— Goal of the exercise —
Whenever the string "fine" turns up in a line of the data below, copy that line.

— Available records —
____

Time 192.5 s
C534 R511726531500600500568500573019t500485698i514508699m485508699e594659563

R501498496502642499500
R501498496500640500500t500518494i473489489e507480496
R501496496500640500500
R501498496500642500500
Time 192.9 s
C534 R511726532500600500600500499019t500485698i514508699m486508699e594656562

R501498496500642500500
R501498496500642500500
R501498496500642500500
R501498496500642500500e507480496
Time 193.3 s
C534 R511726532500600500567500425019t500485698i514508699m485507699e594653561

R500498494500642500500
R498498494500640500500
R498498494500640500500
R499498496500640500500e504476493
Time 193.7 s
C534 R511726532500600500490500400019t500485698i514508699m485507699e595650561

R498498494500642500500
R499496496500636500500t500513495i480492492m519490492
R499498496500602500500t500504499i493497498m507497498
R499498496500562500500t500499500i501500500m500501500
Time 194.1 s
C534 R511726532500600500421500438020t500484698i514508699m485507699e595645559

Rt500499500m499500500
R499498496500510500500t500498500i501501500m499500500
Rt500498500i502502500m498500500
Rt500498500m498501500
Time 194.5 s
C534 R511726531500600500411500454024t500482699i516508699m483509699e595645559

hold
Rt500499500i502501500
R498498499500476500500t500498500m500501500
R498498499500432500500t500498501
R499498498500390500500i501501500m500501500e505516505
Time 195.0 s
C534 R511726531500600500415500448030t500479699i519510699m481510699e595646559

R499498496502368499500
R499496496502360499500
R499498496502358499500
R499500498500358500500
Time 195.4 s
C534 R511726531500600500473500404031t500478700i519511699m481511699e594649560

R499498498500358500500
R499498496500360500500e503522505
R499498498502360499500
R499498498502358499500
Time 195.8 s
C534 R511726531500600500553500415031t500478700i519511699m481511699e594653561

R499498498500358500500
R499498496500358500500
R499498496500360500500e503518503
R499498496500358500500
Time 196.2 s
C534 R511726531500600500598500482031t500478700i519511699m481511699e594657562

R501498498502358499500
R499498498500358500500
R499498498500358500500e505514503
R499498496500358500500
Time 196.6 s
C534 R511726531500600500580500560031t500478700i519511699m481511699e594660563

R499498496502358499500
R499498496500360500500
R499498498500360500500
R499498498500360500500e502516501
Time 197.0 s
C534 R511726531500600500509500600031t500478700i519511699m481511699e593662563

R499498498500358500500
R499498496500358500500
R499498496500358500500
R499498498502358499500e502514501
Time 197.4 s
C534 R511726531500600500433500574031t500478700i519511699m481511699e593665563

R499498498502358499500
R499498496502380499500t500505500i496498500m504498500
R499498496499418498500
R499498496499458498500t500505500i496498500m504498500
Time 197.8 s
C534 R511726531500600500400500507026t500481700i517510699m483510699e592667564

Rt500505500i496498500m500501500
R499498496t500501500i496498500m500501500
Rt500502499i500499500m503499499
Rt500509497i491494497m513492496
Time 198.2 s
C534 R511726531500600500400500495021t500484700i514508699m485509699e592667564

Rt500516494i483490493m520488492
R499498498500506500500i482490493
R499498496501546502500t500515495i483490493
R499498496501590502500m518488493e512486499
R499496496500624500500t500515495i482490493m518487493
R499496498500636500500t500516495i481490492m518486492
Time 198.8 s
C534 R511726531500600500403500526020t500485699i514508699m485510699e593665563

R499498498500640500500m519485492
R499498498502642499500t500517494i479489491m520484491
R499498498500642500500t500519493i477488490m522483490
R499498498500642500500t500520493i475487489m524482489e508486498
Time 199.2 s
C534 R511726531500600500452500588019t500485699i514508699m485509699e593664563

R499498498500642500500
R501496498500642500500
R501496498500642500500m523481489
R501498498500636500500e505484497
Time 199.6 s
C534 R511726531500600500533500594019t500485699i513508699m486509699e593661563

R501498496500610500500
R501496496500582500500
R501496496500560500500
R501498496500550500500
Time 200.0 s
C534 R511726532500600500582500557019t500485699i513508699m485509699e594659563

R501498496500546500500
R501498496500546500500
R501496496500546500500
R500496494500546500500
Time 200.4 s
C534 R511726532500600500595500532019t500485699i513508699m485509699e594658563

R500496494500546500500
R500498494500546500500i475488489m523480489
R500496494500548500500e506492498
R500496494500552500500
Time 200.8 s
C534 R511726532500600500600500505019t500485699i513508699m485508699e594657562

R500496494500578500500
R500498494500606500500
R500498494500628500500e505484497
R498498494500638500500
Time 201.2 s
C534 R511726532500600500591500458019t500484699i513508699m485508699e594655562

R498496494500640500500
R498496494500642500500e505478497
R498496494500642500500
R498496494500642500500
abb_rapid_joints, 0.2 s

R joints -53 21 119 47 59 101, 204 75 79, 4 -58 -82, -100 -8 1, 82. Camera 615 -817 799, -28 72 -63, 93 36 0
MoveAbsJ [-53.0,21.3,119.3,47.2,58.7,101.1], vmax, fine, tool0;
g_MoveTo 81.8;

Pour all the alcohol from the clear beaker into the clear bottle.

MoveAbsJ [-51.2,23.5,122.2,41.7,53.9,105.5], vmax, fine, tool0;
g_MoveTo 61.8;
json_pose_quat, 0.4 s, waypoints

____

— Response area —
MoveAbsJ [-53.0,21.3,119.3,47.2,58.7,101.1], vmax, fine, tool0;
MoveAbsJ [-51.2,23.5,122.2,41.7,53.9,105.5], vmax, fine, tool0;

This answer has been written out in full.